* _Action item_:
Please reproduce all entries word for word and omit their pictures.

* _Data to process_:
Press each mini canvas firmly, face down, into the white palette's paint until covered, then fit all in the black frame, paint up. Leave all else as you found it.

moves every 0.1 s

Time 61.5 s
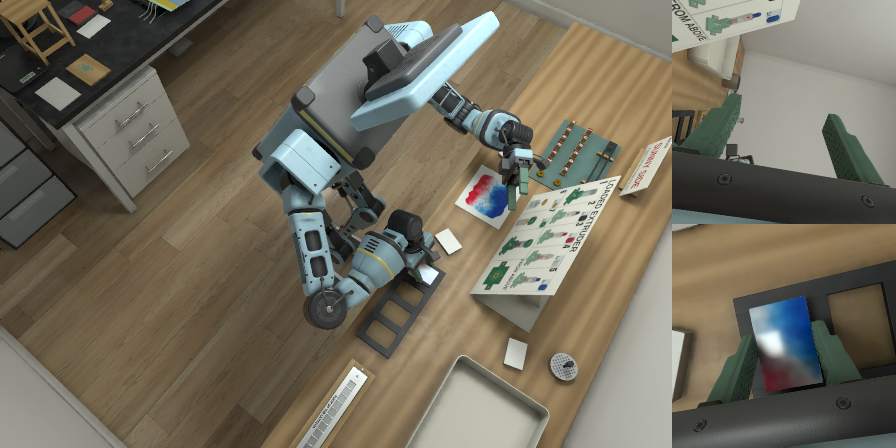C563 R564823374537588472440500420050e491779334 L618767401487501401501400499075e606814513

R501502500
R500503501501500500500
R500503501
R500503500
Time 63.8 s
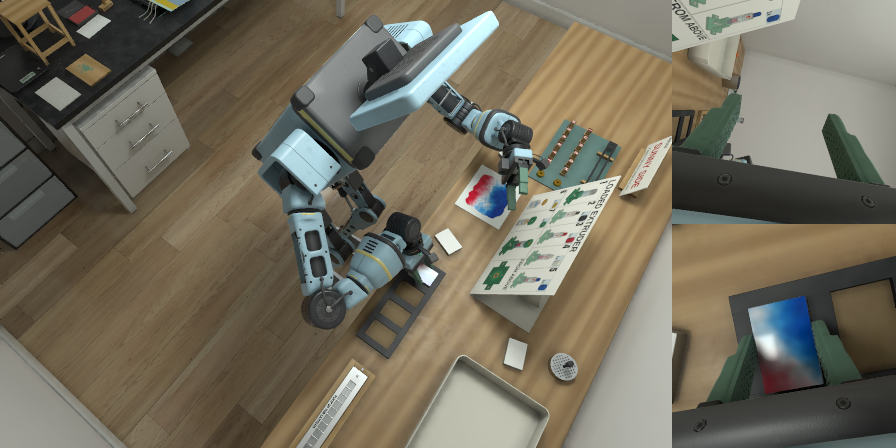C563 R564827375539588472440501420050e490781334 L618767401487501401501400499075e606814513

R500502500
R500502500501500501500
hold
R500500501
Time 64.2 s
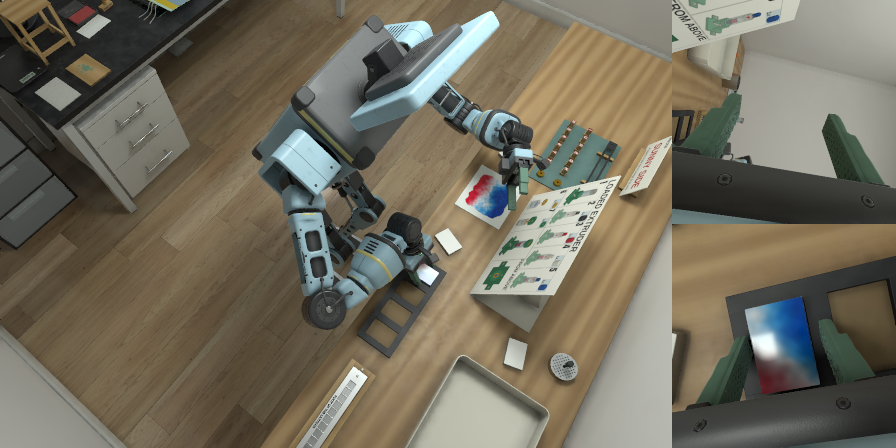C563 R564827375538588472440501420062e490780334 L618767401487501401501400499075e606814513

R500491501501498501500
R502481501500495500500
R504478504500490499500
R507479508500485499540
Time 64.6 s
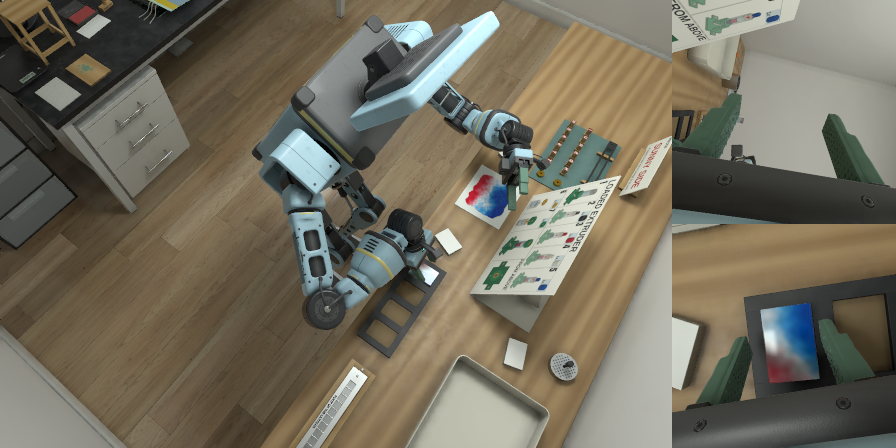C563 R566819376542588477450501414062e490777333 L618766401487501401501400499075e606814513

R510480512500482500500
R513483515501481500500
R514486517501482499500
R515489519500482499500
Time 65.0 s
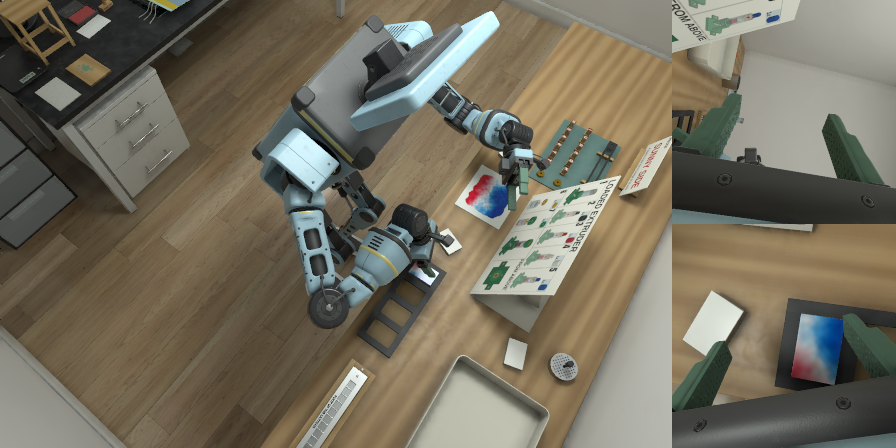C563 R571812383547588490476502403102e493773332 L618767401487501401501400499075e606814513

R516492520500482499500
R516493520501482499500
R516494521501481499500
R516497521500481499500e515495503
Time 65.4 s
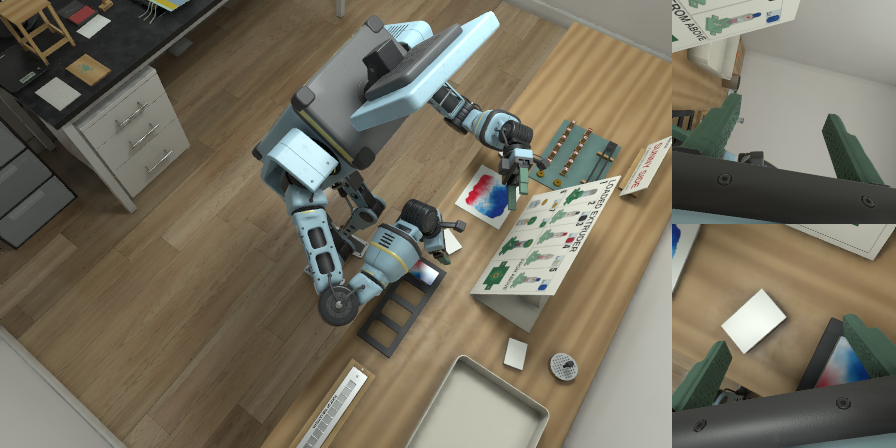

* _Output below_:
Press each mini canvas firmly, face down, into the white palette's paint until covered, then fit all in the black frame, paint up. Leave all else as you found it.

moves every 0.1 s

Time 61.5 s
C563 R564823374537588472440500420050e491779334 L618767401487501401501400499075e606814513

R501502500
R500503501501500500500
R500503501
R500503500
Time 63.8 s
C563 R564827375539588472440501420050e490781334 L618767401487501401501400499075e606814513

R500502500
R500502500501500501500
hold
R500500501
Time 64.2 s
C563 R564827375538588472440501420062e490780334 L618767401487501401501400499075e606814513

R500491501501498501500
R502481501500495500500
R504478504500490499500
R507479508500485499540
Time 64.6 s
C563 R566819376542588477450501414062e490777333 L618766401487501401501400499075e606814513

R510480512500482500500
R513483515501481500500
R514486517501482499500
R515489519500482499500
Time 65.0 s
C563 R571812383547588490476502403102e493773332 L618767401487501401501400499075e606814513

R516492520500482499500
R516493520501482499500
R516494521501481499500
R516497521500481499500e515495503
Time 65.4 s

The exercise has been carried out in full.